Currently Firefox, Safari and Opera have reasonable support for the Canvas HTML element. With IE the only major remaining laggard, there are a lot of people starting to experiment with Javascript’s new graphical capabilities. I mentioned John Resig’s Processing.js library in May, and now Aza Raskin has released the ContextFree.js library, which brings another generative drawing language to web-standards software development.

Besides being pretty, why is ContextFree.js interesting? Because it shows the power of Open web technologies for making graphically-enabled, compelling interaction. The true power of the web revolves around anyone being able to dive in, see what someone else has done, and expand upon it. Canvas lowers the cost of entry to creating graphical mashups and other dynamic, graphical content. It also shows the progress the web has made: a year ago, this demo would not have been possible. Canvas wasn’t ready, and Javascript interpreters weren’t fast enough. Looking at the qualitative difference in speed from Firefox 2 to Firefox 3 indicates the amazing and substantial progress made towards speeding up Javascript since the last major browser release cycle.

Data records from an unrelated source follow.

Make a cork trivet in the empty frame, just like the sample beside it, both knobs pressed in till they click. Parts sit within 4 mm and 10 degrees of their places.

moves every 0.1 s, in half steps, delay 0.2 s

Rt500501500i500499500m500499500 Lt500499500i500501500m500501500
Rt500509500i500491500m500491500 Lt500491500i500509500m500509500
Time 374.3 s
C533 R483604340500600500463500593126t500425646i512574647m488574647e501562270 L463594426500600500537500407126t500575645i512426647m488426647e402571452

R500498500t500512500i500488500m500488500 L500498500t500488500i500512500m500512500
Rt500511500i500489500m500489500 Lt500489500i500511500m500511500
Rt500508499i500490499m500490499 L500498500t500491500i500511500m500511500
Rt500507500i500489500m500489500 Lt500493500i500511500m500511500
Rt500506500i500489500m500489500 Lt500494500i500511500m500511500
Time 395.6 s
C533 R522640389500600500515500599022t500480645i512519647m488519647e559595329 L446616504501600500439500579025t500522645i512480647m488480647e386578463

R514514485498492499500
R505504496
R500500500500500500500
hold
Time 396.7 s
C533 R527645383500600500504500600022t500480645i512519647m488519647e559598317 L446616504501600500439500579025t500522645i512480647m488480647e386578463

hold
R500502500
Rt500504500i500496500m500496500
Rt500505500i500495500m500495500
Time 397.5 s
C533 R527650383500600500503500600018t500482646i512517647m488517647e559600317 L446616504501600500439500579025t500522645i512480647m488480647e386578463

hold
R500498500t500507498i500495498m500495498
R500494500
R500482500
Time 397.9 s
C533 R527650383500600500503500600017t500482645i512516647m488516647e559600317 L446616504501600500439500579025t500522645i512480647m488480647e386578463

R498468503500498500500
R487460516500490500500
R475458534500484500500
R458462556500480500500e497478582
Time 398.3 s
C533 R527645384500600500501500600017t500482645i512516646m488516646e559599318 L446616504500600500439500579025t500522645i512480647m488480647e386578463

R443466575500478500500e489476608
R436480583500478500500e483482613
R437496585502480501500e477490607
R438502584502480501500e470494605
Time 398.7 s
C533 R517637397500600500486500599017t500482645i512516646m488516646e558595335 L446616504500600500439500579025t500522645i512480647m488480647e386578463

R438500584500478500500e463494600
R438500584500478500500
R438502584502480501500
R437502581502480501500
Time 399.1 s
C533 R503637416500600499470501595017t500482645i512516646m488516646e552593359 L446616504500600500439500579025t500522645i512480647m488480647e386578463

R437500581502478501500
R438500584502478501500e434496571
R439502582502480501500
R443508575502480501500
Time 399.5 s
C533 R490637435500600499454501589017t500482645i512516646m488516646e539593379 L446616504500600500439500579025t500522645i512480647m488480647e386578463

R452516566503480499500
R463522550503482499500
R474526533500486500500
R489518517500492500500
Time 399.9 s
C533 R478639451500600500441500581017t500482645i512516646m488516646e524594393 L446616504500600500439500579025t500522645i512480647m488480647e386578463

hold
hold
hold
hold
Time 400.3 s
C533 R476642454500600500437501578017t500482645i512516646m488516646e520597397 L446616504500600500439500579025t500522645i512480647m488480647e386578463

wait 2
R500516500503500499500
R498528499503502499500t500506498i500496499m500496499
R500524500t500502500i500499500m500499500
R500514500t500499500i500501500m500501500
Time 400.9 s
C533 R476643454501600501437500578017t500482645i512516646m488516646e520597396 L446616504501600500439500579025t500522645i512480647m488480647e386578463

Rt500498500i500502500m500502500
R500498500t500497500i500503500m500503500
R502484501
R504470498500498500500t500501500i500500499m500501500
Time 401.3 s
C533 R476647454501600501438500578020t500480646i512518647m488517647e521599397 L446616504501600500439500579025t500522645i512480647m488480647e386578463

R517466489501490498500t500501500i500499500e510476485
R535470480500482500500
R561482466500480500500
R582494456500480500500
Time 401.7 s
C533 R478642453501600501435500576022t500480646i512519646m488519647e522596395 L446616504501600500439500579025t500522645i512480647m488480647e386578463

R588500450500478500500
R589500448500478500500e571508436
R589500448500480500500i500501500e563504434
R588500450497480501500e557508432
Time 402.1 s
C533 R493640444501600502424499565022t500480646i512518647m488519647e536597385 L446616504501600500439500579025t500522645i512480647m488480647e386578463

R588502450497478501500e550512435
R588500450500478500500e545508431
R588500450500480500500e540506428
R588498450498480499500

ContextFree.js is a Javascript port of the Context Free open source generative art application by Chris Coyne. It basically defines an extremely simple grammar that is designed to generate rule-based artwork with very few lines of code.

Aza has also released the Algorithm Ink website, which uses ContextFree.js to create an open source art gallery. Using Algorithm Ink, you can load, tweak, and share generative art through a web interface. When you see something you like, you can view the source for the artwork and use it in your own creations. Very cool.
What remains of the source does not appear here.